Chinese belligerence has led India to find its place easily in the evolving ‘new Cold War’
The more China turns aggressive at its border with India, the more it will bring India close to the United States and the West. Despite India’s traditional posture of indifference to allying itself exclusively with a power bloc, in the recently concluded G7 summit, India referred to the grouping of liberal democracies as a ‘natural ally’.
India has been raising the need for a free, open and rules-based Indo-Pacific in as many multilateral forums as possible, a concept which China considers as a containment strategy of the United States. Possibly, India might also join the G7’s newly announced infrastructure project for developing countries in an appropriate time, as it is initiated as a counterweight to China’s multi trillion-dollar Belt and Road Initiative.

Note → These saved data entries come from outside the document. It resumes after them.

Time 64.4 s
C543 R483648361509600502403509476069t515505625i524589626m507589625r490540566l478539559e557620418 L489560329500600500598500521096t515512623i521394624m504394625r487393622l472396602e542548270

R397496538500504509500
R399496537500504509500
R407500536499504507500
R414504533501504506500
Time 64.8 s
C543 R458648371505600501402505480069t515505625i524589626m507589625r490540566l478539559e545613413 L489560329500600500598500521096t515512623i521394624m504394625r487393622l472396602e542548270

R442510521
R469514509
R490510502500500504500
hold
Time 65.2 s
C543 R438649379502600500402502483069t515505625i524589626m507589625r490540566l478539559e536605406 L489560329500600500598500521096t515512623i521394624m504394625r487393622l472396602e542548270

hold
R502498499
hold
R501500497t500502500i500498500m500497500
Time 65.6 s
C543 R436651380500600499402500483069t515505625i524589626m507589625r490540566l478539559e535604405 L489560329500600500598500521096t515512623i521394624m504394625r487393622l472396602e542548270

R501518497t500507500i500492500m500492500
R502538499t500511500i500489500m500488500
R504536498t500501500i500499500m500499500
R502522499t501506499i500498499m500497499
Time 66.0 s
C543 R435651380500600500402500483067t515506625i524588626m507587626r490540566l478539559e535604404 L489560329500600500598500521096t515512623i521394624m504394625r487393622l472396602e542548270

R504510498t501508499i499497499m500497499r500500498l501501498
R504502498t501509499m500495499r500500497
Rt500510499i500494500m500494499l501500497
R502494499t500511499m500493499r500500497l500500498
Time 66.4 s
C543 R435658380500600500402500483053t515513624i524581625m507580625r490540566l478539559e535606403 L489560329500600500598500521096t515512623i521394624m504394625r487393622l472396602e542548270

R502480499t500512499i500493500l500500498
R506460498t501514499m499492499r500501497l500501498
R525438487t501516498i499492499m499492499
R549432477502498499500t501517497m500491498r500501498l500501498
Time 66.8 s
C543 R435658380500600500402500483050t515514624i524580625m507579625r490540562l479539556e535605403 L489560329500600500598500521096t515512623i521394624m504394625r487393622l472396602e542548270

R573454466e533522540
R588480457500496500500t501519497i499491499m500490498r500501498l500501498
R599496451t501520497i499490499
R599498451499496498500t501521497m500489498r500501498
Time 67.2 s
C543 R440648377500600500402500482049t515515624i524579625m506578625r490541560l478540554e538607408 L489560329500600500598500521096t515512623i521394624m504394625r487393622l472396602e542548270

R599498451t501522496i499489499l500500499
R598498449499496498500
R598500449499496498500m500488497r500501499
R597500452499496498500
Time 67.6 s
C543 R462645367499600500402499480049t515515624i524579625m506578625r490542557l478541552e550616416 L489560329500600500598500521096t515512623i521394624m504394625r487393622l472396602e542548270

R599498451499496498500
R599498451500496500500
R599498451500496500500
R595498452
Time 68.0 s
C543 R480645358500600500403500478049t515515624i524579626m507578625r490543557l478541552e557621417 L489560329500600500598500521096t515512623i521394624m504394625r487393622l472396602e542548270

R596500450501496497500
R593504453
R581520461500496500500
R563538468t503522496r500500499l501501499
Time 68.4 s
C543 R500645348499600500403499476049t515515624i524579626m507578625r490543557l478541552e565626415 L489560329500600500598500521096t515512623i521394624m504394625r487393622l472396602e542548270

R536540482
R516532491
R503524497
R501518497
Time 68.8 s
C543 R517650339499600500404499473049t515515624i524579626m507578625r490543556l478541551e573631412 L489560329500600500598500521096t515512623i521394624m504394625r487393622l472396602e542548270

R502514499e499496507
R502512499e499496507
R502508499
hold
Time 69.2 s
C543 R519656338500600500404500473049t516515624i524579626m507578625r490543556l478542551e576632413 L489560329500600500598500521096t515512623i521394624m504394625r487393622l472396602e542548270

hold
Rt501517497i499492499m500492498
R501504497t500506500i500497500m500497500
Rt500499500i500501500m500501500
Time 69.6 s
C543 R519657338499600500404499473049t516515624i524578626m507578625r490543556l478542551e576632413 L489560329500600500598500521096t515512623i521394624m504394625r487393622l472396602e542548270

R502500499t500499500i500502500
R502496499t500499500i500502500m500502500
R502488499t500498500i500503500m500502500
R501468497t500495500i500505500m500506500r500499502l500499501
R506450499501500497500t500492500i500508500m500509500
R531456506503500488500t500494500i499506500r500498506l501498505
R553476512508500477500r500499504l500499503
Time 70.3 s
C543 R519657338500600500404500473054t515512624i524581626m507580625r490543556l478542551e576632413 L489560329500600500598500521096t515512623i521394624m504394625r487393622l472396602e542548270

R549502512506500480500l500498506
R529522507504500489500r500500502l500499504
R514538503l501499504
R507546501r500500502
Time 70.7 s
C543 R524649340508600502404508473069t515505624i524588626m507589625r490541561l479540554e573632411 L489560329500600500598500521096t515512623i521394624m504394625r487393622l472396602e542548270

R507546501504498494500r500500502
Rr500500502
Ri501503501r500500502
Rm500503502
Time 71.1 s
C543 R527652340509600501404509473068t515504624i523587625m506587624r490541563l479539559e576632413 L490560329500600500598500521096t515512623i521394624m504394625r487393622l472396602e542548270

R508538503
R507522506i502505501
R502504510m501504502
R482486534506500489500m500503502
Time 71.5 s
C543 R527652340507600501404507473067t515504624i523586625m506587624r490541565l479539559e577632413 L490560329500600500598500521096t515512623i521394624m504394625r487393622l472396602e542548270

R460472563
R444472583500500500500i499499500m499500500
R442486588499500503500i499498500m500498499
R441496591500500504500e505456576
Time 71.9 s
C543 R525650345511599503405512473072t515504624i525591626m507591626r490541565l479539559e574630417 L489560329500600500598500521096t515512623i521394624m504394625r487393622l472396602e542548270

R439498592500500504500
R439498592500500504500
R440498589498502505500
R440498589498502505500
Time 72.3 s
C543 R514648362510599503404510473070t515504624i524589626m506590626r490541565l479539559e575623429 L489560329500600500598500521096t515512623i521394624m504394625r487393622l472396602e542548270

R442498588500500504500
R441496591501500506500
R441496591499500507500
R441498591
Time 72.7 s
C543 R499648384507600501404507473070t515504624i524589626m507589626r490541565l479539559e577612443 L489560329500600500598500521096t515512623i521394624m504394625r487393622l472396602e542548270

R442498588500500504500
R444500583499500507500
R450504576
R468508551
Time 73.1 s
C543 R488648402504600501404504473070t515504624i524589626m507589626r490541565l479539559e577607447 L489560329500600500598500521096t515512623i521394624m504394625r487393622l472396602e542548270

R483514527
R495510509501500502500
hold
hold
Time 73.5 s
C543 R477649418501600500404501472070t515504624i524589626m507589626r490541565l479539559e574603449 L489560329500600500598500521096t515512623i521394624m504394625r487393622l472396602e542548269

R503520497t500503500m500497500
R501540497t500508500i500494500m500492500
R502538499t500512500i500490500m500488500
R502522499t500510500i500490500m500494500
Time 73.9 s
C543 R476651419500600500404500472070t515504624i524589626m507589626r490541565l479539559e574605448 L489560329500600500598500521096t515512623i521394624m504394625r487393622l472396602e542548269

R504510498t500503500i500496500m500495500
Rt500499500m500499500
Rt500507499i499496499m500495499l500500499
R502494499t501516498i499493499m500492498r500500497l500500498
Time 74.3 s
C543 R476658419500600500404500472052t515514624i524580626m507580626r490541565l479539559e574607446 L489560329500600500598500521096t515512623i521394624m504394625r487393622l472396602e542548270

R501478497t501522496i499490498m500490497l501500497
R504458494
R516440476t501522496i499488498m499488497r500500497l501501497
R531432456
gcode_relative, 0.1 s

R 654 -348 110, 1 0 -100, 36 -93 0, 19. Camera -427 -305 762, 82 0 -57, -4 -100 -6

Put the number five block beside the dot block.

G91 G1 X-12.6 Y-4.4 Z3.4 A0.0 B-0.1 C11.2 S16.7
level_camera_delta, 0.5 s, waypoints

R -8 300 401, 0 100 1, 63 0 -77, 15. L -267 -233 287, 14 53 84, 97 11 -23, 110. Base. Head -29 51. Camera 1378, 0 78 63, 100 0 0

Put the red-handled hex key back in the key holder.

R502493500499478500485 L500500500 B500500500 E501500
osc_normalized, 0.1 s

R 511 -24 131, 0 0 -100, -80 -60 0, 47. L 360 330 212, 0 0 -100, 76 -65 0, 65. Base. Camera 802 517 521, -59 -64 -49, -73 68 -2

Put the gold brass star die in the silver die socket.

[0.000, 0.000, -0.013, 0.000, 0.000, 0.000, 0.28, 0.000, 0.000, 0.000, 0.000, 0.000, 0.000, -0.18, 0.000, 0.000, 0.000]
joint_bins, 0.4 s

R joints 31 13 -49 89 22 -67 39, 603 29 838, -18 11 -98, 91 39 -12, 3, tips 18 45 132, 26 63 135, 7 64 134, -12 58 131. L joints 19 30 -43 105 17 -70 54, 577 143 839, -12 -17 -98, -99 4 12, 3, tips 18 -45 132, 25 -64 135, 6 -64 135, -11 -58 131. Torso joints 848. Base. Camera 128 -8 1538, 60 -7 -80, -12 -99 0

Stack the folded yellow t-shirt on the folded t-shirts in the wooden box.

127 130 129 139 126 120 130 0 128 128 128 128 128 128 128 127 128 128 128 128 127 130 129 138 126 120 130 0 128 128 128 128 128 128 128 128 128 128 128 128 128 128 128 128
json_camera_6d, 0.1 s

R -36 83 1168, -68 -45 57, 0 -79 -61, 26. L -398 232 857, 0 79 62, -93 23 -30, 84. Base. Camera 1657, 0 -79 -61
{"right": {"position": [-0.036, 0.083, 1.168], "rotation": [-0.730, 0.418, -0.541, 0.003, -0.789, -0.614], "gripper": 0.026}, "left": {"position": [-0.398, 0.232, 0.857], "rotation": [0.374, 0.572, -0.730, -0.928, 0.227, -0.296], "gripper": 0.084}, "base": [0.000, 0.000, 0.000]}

There was a time in the past when the former Indian Prime Minister Jawaharlal Nehru sought to lead Asia by cooperating with China. Considering today’s changed geopolitical realities and power dynamics, nowhere in anyone’s wildest dreams such an idea would work out. Prime Minister Modi’s muscular foreign policy imperatives are aligning well with the Joe Biden-led Western response to the looming common threat arising from Beijing.
Today, encountering Xi Jinping’s grand strategy of Chinese domination of the world (by abandoning its yesteryear policy of ‘peaceful rise’) is a collective endeavour of peace-loving democracies around the world, to which Asia is particularly looking forward. Most notably, it comes amid an inescapable web of global economic inter-connectedness, even among rival powers.